Native. Perennial. Propagates by seeds.

Time of bloom: July to October.

Seed-time: September to December.

Range: Minnesota to the Saskatchewan and Idaho, southward to Texas and New Mexico. Habitat: Grasslands.

Closely grazed pastures are sometimes badly overgrown with this weed, for cattle will not eat the bitter foliage and the plant is left to reproduce itself.
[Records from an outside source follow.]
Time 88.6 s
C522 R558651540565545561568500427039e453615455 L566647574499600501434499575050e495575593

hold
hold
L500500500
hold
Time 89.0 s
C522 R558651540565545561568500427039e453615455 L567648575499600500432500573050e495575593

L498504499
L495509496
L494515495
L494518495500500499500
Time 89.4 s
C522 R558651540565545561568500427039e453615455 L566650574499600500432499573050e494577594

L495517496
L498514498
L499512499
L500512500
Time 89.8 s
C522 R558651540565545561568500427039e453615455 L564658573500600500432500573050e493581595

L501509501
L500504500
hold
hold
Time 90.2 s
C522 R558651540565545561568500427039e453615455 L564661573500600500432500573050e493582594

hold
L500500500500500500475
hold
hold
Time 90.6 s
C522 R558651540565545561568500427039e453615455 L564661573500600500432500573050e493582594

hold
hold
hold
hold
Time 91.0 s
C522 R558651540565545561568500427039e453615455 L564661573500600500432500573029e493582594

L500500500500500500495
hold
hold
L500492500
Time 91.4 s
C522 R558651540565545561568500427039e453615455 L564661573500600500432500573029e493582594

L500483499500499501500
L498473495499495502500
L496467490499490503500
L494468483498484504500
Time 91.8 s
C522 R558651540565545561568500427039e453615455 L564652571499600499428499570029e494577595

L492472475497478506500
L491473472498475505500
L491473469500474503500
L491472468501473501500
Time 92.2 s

Stems tufted, ten to twenty inches tall, smooth, woody at the base, the younger parts silky white with soft hair. Leaves also densely silken-hairy, grayish green, a half-inch to nearly two inches long, three- to five-parted, the segments very narrowly linear; lower leaves have slim petioles, often with a pair of entire or three-cleft divisions near the base; upper ones have fewer segments and are sessile. Heads very numerous in narrow terminal panicles; nearly hemispheric, about an eighth of an inch broad, nodding on short pedicels; involucral scales rounded oblong, silky-hairy. Only the central florets of the heads are fertile.

Means Of Control

Only by breaking up the sod, and putting the ground under thorough cultivation for a year or two, can it be cleansed of the perennial roots and the dormant seeds of this obnoxious weed. Waste-land plants, the wind-blown seeds of which may infest the country side, should receive the attention of the whole community.